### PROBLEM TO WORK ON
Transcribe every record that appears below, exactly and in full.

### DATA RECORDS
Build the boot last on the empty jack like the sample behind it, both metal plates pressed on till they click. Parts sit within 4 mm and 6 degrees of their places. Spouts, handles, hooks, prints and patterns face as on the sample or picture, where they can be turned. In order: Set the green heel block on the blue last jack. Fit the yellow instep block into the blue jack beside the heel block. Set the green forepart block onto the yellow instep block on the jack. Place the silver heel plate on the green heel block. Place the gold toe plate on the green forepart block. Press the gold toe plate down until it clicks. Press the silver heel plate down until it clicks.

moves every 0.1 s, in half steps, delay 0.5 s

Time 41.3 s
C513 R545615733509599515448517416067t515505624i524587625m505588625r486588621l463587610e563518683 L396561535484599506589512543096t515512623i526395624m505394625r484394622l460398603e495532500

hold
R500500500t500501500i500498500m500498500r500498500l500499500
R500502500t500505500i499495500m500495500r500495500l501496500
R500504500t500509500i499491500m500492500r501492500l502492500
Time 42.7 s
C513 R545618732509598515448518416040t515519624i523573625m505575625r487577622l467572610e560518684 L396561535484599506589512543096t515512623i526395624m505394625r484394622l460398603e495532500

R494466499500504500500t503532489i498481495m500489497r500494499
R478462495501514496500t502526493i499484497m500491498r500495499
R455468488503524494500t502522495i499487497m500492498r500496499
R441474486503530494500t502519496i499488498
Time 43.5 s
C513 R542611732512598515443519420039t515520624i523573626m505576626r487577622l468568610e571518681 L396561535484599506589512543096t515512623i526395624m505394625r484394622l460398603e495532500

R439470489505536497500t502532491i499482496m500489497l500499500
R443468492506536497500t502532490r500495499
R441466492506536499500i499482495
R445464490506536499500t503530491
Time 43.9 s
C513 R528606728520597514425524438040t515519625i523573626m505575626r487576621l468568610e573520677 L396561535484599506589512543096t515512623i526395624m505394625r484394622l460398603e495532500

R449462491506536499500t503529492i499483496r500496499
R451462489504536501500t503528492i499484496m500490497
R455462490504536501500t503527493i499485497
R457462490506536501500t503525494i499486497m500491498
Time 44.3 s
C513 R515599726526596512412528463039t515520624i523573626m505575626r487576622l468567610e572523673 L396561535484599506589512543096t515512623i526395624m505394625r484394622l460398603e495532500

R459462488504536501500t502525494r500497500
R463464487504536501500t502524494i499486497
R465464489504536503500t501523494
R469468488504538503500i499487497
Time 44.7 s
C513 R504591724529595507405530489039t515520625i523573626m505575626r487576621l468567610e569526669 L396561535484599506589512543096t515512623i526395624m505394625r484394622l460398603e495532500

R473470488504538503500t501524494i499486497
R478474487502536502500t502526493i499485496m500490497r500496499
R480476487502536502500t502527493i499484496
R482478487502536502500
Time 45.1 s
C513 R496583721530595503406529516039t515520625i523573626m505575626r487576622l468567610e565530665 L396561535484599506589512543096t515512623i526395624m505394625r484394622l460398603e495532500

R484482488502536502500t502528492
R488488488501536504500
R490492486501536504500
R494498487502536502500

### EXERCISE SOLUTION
Build the boot last on the empty jack like the sample behind it, both metal plates pressed on till they click. Parts sit within 4 mm and 6 degrees of their places. Spouts, handles, hooks, prints and patterns face as on the sample or picture, where they can be turned. In order: Set the green heel block on the blue last jack. Fit the yellow instep block into the blue jack beside the heel block. Set the green forepart block onto the yellow instep block on the jack. Place the silver heel plate on the green heel block. Place the gold toe plate on the green forepart block. Press the gold toe plate down until it clicks. Press the silver heel plate down until it clicks.

moves every 0.1 s, in half steps, delay 0.5 s

Time 41.3 s
C513 R545615733509599515448517416067t515505624i524587625m505588625r486588621l463587610e563518683 L396561535484599506589512543096t515512623i526395624m505394625r484394622l460398603e495532500

hold
R500500500t500501500i500498500m500498500r500498500l500499500
R500502500t500505500i499495500m500495500r500495500l501496500
R500504500t500509500i499491500m500492500r501492500l502492500
Time 42.7 s
C513 R545618732509598515448518416040t515519624i523573625m505575625r487577622l467572610e560518684 L396561535484599506589512543096t515512623i526395624m505394625r484394622l460398603e495532500

R494466499500504500500t503532489i498481495m500489497r500494499
R478462495501514496500t502526493i499484497m500491498r500495499
R455468488503524494500t502522495i499487497m500492498r500496499
R441474486503530494500t502519496i499488498
Time 43.5 s
C513 R542611732512598515443519420039t515520624i523573626m505576626r487577622l468568610e571518681 L396561535484599506589512543096t515512623i526395624m505394625r484394622l460398603e495532500

R439470489505536497500t502532491i499482496m500489497l500499500
R443468492506536497500t502532490r500495499
R441466492506536499500i499482495
R445464490506536499500t503530491
Time 43.9 s
C513 R528606728520597514425524438040t515519625i523573626m505575626r487576621l468568610e573520677 L396561535484599506589512543096t515512623i526395624m505394625r484394622l460398603e495532500

R449462491506536499500t503529492i499483496r500496499
R451462489504536501500t503528492i499484496m500490497
R455462490504536501500t503527493i499485497
R457462490506536501500t503525494i499486497m500491498
Time 44.3 s
C513 R515599726526596512412528463039t515520624i523573626m505575626r487576622l468567610e572523673 L396561535484599506589512543096t515512623i526395624m505394625r484394622l460398603e495532500

R459462488504536501500t502525494r500497500
R463464487504536501500t502524494i499486497
R465464489504536503500t501523494
R469468488504538503500i499487497
Time 44.7 s
C513 R504591724529595507405530489039t515520625i523573626m505575626r487576621l468567610e569526669 L396561535484599506589512543096t515512623i526395624m505394625r484394622l460398603e495532500

R473470488504538503500t501524494i499486497
R478474487502536502500t502526493i499485496m500490497r500496499
R480476487502536502500t502527493i499484496
R482478487502536502500
Time 45.1 s
C513 R496583721530595503406529516039t515520625i523573626m505575626r487576622l468567610e565530665 L396561535484599506589512543096t515512623i526395624m505394625r484394622l460398603e495532500

R484482488502536502500t502528492
R488488488501536504500
R490492486501536504500
R494498487502536502500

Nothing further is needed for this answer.